| How do we know that the remedy
is working, namely that a cure is taking place? This is the question
that rightfully occupies each practitioner.
Dr. Hahnemann gives us some
guidance for how to determine whether cure is taking place in terms
of the expansive (improvement) and contractive (worsening)
aspects of the patient that can be discerned (which requires
some supersensible knowing) by the knowing physician.
§253.1. Among the signs
which show a small beginning of improvement or aggravation (not visible
to everyone) in all diseases, especially the rapidly arising (acute)
diseases, the state of mind [Gemüt] and of the
entire behavior of the patient is the surest and most enlightening.
§253.2. In the case of
an ever-so-slight beginning of improvement -- a greater comfort,
an increasing composure, freedom of spirit, increased courage,
a kind of returning naturalness.
§253.3. But in the case
of an ever-so-small beginning of aggravation -- a more self-conscious, helpless
state of mind [Gemüt], of the spirit, of the whole
behavior, and of all attitudes, positions and actions,
drawing more pity to itself, which [state] allows itself with exact
attentiveness to be easily seen or shown but not to be [easily]
described in words.
Hahnemann also spoke of the
disease proceeding from the less to the more noble organs, a hierarchical
observation based on the structural functions of living organisms.

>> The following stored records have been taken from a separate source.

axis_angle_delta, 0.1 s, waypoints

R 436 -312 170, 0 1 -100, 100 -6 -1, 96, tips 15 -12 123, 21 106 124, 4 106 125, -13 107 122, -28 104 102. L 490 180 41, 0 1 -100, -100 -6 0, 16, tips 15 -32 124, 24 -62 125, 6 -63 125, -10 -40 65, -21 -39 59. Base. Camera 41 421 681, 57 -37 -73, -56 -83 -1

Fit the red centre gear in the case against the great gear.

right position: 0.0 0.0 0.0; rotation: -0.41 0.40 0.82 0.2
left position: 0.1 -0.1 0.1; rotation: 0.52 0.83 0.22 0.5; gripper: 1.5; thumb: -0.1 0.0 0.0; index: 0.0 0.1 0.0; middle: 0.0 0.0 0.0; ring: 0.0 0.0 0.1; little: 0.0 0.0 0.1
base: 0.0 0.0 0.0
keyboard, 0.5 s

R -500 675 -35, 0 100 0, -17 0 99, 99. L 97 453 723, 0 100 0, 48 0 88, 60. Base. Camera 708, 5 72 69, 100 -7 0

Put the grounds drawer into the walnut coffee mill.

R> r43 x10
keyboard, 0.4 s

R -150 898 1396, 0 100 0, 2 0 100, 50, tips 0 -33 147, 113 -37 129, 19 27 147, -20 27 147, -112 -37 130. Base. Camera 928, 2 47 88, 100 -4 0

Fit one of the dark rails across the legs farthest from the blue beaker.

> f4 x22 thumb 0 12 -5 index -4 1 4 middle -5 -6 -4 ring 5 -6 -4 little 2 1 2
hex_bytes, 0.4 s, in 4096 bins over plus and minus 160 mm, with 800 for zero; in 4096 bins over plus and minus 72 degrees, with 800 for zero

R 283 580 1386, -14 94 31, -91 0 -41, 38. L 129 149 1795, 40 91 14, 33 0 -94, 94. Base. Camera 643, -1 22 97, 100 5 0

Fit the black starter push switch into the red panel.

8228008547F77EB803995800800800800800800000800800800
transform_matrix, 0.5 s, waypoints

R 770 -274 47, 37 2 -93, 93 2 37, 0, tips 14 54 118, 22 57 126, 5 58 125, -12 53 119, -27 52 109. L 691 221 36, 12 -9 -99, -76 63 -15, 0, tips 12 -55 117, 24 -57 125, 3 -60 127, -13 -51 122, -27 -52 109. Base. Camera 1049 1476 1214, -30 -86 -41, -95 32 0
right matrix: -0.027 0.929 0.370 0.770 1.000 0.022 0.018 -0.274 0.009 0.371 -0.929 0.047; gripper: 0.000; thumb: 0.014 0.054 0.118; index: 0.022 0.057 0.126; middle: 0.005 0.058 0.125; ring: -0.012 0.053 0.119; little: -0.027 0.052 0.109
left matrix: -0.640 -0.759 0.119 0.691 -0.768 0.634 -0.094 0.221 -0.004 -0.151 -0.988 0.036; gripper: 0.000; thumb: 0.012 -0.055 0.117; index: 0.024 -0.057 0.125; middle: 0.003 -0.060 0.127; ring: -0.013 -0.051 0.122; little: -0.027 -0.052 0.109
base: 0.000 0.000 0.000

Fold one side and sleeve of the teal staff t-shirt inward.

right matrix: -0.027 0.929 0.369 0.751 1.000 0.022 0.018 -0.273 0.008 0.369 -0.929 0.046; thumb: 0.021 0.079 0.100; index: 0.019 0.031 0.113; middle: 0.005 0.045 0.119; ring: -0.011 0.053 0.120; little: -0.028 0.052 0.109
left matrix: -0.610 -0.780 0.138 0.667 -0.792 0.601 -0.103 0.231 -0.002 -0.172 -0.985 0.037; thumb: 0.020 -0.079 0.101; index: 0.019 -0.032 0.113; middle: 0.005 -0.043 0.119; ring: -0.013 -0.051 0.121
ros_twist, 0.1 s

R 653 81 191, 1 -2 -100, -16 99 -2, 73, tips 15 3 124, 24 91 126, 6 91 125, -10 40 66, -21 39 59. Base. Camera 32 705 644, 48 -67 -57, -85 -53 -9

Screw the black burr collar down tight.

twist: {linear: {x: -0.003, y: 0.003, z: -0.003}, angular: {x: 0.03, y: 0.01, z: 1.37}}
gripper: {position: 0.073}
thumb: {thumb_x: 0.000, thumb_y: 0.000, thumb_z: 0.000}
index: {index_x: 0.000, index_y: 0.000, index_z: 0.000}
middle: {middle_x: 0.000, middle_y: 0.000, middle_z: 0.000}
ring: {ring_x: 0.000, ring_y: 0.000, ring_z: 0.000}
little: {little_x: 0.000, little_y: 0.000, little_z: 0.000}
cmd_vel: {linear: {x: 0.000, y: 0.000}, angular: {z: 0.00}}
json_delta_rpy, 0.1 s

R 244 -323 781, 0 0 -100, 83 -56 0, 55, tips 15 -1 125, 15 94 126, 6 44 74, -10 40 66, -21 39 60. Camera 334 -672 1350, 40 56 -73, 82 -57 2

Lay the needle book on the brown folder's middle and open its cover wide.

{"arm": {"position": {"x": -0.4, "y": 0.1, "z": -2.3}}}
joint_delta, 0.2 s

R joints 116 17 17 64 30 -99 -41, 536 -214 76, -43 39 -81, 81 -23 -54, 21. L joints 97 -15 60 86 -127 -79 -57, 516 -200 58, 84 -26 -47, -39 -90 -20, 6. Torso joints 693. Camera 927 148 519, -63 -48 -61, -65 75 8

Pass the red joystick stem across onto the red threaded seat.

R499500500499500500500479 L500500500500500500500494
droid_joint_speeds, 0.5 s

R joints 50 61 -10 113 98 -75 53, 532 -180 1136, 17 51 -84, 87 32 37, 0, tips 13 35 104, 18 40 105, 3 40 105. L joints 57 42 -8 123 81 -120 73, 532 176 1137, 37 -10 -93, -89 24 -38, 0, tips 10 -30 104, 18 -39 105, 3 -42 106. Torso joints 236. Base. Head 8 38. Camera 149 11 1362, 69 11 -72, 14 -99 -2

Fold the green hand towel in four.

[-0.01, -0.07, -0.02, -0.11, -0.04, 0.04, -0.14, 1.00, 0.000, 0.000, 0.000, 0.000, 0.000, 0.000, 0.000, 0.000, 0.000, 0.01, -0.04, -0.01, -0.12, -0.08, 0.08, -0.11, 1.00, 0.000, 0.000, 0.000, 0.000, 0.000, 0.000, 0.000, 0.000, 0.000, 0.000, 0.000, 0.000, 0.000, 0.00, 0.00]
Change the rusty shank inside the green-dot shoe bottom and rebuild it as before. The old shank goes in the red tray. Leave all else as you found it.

The curative process is here the opposite of the process followed
by suppressive treatment (allopathic).
1.4. It falsely deems
the maladies located on the outer parts of the body as merely local
and existing alone there by themselves, and imagines them to
have been remedied if it has driven away the same by external
means, so that the inner malady now is necessitated to break out
at a more noble and critical place.
45.2. ... this
expulsion of the local symptom onto other more noble parts; the
patient got dangerous eye-inflammations, or deafness, or
stomach-cramps, or epileptic seizures, or asthmatic or apoplectic
attacks, or mental or emotional [Gemüt] disease,
etc., for it.a]
§.205.1.a]1 ...the Sustentive
Power of Life is therefore necessitated to transfer
the focus for the great internal malady to a still more
noble site (as it does with all metastases) and allows blindness, deafness,
insanity, suffocative asthma, dropsy, apoplexy, etc. to follow.
§.216.1.
The cases are not rare when a death-threatening so-called somatic
disease -- a suppuration of the lung or the corruption of
any other noble organ, or another heated (acute) disease,
e.g. in labor, etc., degenerates by rapid ascent of the
hitherto mind symptom into an insanity, a kind of melancholy,
or a frenzy and thereby makes all deadly peril of the somatic symptoms
vanish; in the meantime the somatic symptoms improve almost
up to the point of health, or rather decrease to such
a degree that their crepuscular presence can only be discerned by
the steadfastly and subtly observing physician.
891 ... This in
time passes away again, when the psora again lifts its head,
either with the same disease symptoms as before, or with others similar
but gradually more troublesome than the first, or with symptoms
germinating in nobler parts.
Hahnemann also spoke in general
terms about the improvement in well-being (Wohlseyn) and soundness
(Gesundheit). For Hahnemann, this was a function of kennen -
a deeper, inner knowing based on the Gemüt - and would be determined as
part of the observation following the prescription. However, one
of his closest followers, Constantine Hering, a fellow German
who emigrated to the United States and
corresponded closely with Hahnemann in his latter years, has
provided us with some guidance.
These guidelines are often
referred to as Hering’s Laws or Principles of Cure. Dr. Hering based
his guidelines on Hahnemann’s and his own observations. He
set them out in the prologue to Hahnemann’s first American
edition in English of the Chronic Diseases, New York, 1845.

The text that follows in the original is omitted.